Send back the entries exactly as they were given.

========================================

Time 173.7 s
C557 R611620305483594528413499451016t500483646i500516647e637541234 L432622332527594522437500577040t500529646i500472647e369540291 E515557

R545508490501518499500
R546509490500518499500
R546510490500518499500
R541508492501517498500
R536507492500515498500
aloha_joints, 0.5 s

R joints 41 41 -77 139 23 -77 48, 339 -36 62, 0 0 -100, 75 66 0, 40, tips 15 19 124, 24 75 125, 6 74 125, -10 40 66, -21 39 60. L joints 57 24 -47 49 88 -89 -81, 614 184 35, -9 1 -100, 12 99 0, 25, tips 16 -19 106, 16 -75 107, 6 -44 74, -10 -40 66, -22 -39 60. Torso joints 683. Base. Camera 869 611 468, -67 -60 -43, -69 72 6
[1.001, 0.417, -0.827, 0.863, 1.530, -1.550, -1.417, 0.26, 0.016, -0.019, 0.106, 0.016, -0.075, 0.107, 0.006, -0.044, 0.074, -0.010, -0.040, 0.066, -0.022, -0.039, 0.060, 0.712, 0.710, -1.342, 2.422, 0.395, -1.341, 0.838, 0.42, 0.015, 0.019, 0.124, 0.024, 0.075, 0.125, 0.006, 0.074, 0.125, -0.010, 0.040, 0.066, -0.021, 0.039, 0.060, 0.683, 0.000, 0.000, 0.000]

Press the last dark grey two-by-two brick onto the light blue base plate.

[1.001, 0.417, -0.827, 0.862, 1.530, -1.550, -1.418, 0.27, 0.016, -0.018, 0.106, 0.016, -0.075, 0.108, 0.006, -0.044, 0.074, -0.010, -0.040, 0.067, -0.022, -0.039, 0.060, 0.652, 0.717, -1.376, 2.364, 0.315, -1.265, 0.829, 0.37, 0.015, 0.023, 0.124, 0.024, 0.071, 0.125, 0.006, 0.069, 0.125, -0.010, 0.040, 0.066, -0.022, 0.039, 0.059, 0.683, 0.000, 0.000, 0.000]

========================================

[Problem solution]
Time 173.7 s
C557 R611620305483594528413499451016t500483646i500516647e637541234 L432622332527594522437500577040t500529646i500472647e369540291 E515557

R545508490501518499500
R546509490500518499500
R546510490500518499500
R541508492501517498500
R536507492500515498500
aloha_joints, 0.5 s

R joints 41 41 -77 139 23 -77 48, 339 -36 62, 0 0 -100, 75 66 0, 40, tips 15 19 124, 24 75 125, 6 74 125, -10 40 66, -21 39 60. L joints 57 24 -47 49 88 -89 -81, 614 184 35, -9 1 -100, 12 99 0, 25, tips 16 -19 106, 16 -75 107, 6 -44 74, -10 -40 66, -22 -39 60. Torso joints 683. Base. Camera 869 611 468, -67 -60 -43, -69 72 6
[1.001, 0.417, -0.827, 0.863, 1.530, -1.550, -1.417, 0.26, 0.016, -0.019, 0.106, 0.016, -0.075, 0.107, 0.006, -0.044, 0.074, -0.010, -0.040, 0.066, -0.022, -0.039, 0.060, 0.712, 0.710, -1.342, 2.422, 0.395, -1.341, 0.838, 0.42, 0.015, 0.019, 0.124, 0.024, 0.075, 0.125, 0.006, 0.074, 0.125, -0.010, 0.040, 0.066, -0.021, 0.039, 0.060, 0.683, 0.000, 0.000, 0.000]

Press the last dark grey two-by-two brick onto the light blue base plate.

[1.001, 0.417, -0.827, 0.862, 1.530, -1.550, -1.418, 0.27, 0.016, -0.018, 0.106, 0.016, -0.075, 0.108, 0.006, -0.044, 0.074, -0.010, -0.040, 0.067, -0.022, -0.039, 0.060, 0.652, 0.717, -1.376, 2.364, 0.315, -1.265, 0.829, 0.37, 0.015, 0.023, 0.124, 0.024, 0.071, 0.125, 0.006, 0.069, 0.125, -0.010, 0.040, 0.066, -0.022, 0.039, 0.059, 0.683, 0.000, 0.000, 0.000]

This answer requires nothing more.